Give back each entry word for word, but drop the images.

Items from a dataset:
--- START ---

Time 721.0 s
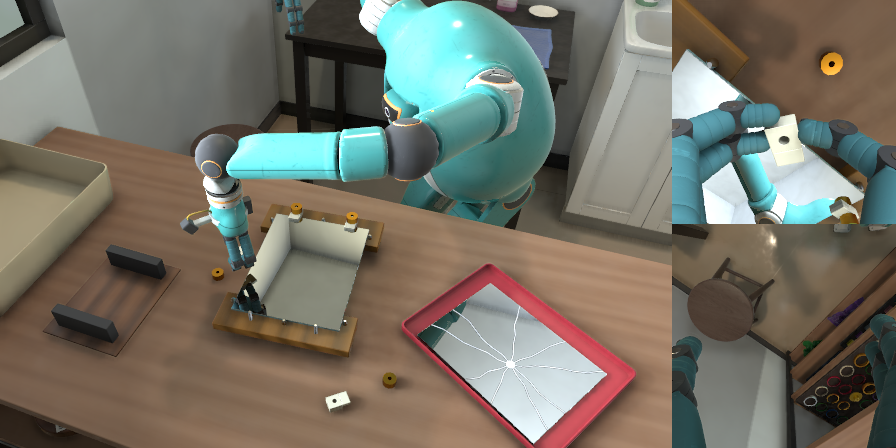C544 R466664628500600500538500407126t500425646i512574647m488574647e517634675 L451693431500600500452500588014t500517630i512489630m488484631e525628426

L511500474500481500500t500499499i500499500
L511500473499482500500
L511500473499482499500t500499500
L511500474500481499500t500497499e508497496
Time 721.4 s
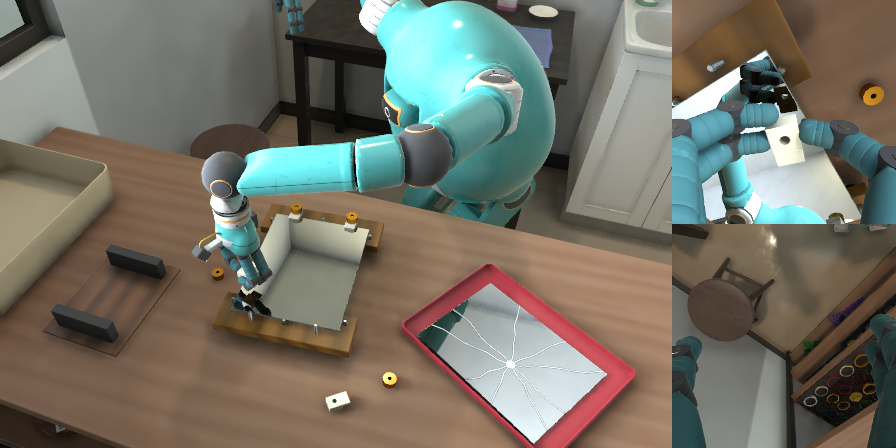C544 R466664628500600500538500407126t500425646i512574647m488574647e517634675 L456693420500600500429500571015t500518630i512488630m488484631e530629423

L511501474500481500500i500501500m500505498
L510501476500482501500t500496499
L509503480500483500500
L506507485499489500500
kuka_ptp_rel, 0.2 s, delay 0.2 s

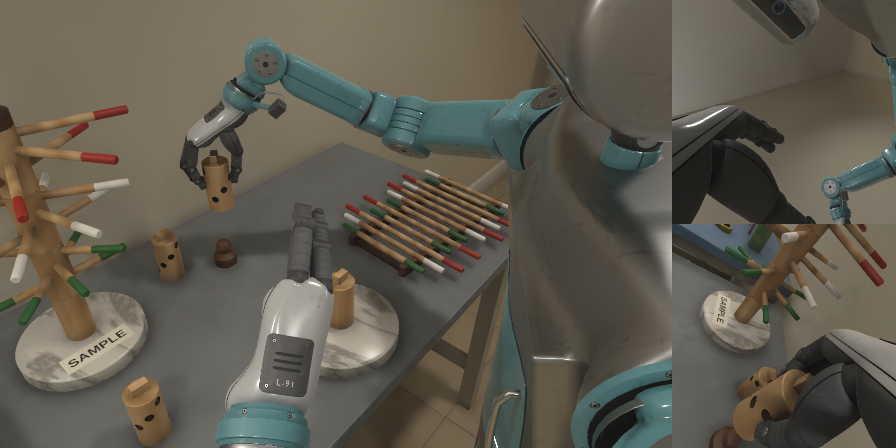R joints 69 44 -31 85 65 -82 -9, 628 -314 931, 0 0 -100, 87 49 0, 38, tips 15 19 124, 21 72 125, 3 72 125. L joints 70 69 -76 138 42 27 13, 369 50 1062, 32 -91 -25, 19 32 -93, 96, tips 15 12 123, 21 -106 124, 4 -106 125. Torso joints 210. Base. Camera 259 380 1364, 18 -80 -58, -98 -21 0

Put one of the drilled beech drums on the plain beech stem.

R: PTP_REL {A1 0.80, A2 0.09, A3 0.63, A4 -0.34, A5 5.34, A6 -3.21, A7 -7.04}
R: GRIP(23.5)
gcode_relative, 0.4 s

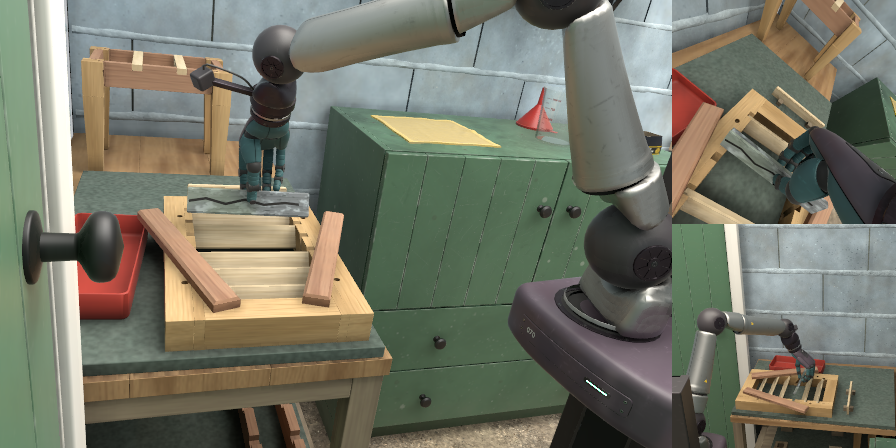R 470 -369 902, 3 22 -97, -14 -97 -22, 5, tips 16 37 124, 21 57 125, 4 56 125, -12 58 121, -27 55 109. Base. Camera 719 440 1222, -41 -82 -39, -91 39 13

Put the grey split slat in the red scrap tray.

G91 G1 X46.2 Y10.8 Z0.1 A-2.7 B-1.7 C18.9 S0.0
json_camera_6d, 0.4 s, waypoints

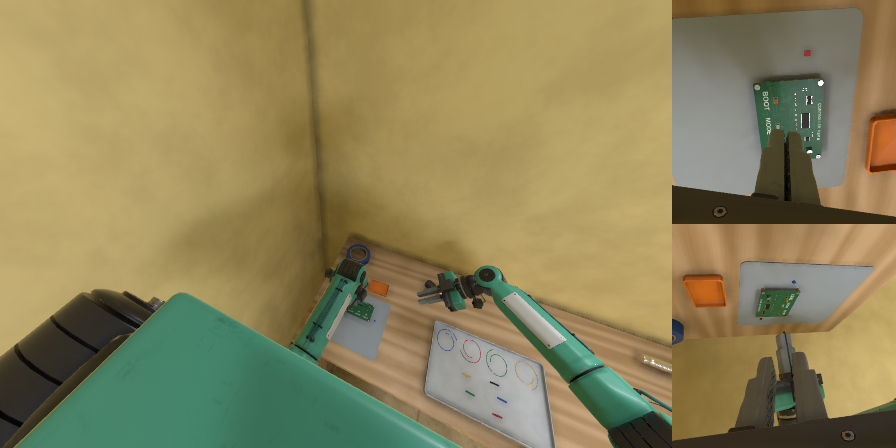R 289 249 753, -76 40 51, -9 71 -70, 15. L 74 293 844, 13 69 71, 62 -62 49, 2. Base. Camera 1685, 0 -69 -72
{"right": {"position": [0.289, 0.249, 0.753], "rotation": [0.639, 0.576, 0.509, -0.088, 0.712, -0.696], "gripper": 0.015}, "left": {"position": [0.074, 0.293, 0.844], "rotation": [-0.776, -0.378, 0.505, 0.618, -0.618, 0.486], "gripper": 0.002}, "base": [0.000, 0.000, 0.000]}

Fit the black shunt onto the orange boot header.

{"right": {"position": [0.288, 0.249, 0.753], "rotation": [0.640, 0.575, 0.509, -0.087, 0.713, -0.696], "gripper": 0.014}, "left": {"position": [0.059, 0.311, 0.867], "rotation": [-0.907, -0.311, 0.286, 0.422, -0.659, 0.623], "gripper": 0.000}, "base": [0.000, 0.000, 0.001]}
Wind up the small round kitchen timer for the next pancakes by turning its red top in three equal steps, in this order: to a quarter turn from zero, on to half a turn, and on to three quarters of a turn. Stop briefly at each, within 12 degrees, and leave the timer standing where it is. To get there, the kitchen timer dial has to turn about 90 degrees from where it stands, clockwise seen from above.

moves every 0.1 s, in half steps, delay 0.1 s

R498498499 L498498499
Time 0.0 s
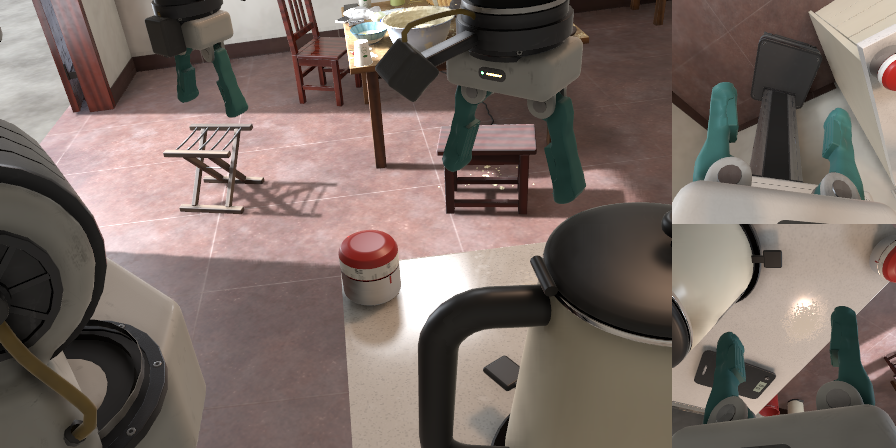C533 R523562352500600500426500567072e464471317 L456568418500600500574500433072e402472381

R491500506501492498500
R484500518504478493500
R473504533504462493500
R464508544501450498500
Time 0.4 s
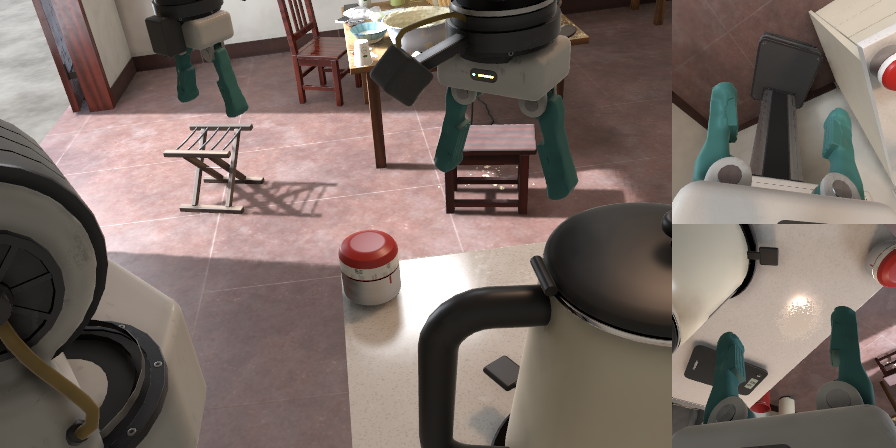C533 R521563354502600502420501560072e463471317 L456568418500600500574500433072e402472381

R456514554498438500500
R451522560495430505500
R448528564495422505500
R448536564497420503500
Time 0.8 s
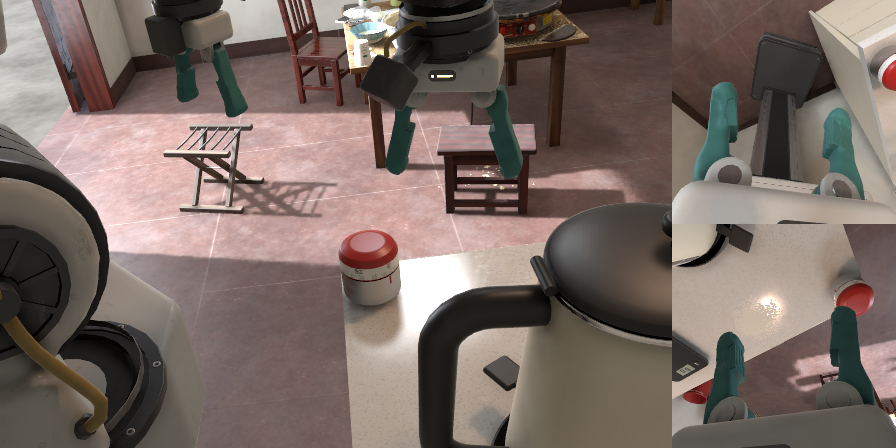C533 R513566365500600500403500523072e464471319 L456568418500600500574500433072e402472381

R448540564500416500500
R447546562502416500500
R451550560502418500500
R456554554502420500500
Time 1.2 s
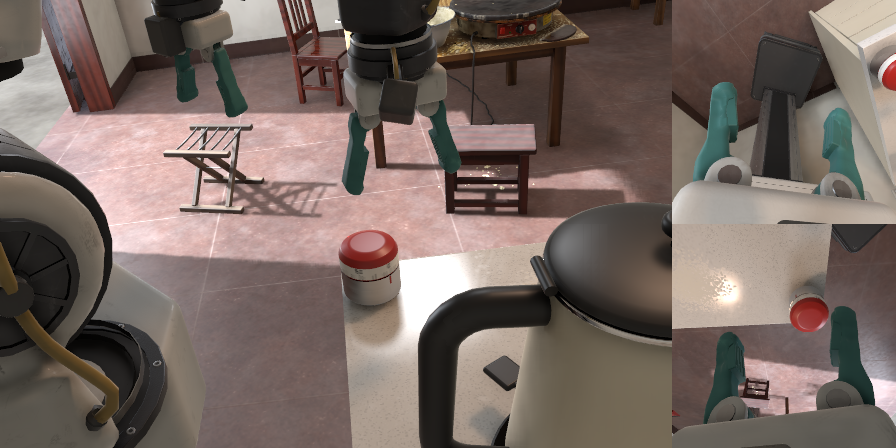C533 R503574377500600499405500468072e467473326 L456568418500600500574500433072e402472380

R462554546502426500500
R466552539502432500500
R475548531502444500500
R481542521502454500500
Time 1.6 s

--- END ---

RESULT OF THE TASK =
Time 721.0 s
C544 R466664628500600500538500407126t500425646i512574647m488574647e517634675 L451693431500600500452500588014t500517630i512489630m488484631e525628426

L511500474500481500500t500499499i500499500
L511500473499482500500
L511500473499482499500t500499500
L511500474500481499500t500497499e508497496
Time 721.4 s
C544 R466664628500600500538500407126t500425646i512574647m488574647e517634675 L456693420500600500429500571015t500518630i512488630m488484631e530629423

L511501474500481500500i500501500m500505498
L510501476500482501500t500496499
L509503480500483500500
L506507485499489500500
kuka_ptp_rel, 0.2 s, delay 0.2 s

R joints 69 44 -31 85 65 -82 -9, 628 -314 931, 0 0 -100, 87 49 0, 38, tips 15 19 124, 21 72 125, 3 72 125. L joints 70 69 -76 138 42 27 13, 369 50 1062, 32 -91 -25, 19 32 -93, 96, tips 15 12 123, 21 -106 124, 4 -106 125. Torso joints 210. Base. Camera 259 380 1364, 18 -80 -58, -98 -21 0

Put one of the drilled beech drums on the plain beech stem.

R: PTP_REL {A1 0.80, A2 0.09, A3 0.63, A4 -0.34, A5 5.34, A6 -3.21, A7 -7.04}
R: GRIP(23.5)
gcode_relative, 0.4 s

R 470 -369 902, 3 22 -97, -14 -97 -22, 5, tips 16 37 124, 21 57 125, 4 56 125, -12 58 121, -27 55 109. Base. Camera 719 440 1222, -41 -82 -39, -91 39 13

Put the grey split slat in the red scrap tray.

G91 G1 X46.2 Y10.8 Z0.1 A-2.7 B-1.7 C18.9 S0.0
json_camera_6d, 0.4 s, waypoints

R 289 249 753, -76 40 51, -9 71 -70, 15. L 74 293 844, 13 69 71, 62 -62 49, 2. Base. Camera 1685, 0 -69 -72
{"right": {"position": [0.289, 0.249, 0.753], "rotation": [0.639, 0.576, 0.509, -0.088, 0.712, -0.696], "gripper": 0.015}, "left": {"position": [0.074, 0.293, 0.844], "rotation": [-0.776, -0.378, 0.505, 0.618, -0.618, 0.486], "gripper": 0.002}, "base": [0.000, 0.000, 0.000]}

Fit the black shunt onto the orange boot header.

{"right": {"position": [0.288, 0.249, 0.753], "rotation": [0.640, 0.575, 0.509, -0.087, 0.713, -0.696], "gripper": 0.014}, "left": {"position": [0.059, 0.311, 0.867], "rotation": [-0.907, -0.311, 0.286, 0.422, -0.659, 0.623], "gripper": 0.000}, "base": [0.000, 0.000, 0.001]}
Wind up the small round kitchen timer for the next pancakes by turning its red top in three equal steps, in this order: to a quarter turn from zero, on to half a turn, and on to three quarters of a turn. Stop briefly at each, within 12 degrees, and leave the timer standing where it is. To get there, the kitchen timer dial has to turn about 90 degrees from where it stands, clockwise seen from above.

moves every 0.1 s, in half steps, delay 0.1 s

R498498499 L498498499
Time 0.0 s
C533 R523562352500600500426500567072e464471317 L456568418500600500574500433072e402472381

R491500506501492498500
R484500518504478493500
R473504533504462493500
R464508544501450498500
Time 0.4 s
C533 R521563354502600502420501560072e463471317 L456568418500600500574500433072e402472381

R456514554498438500500
R451522560495430505500
R448528564495422505500
R448536564497420503500
Time 0.8 s
C533 R513566365500600500403500523072e464471319 L456568418500600500574500433072e402472381

R448540564500416500500
R447546562502416500500
R451550560502418500500
R456554554502420500500
Time 1.2 s
C533 R503574377500600499405500468072e467473326 L456568418500600500574500433072e402472380

R462554546502426500500
R466552539502432500500
R475548531502444500500
R481542521502454500500
Time 1.6 s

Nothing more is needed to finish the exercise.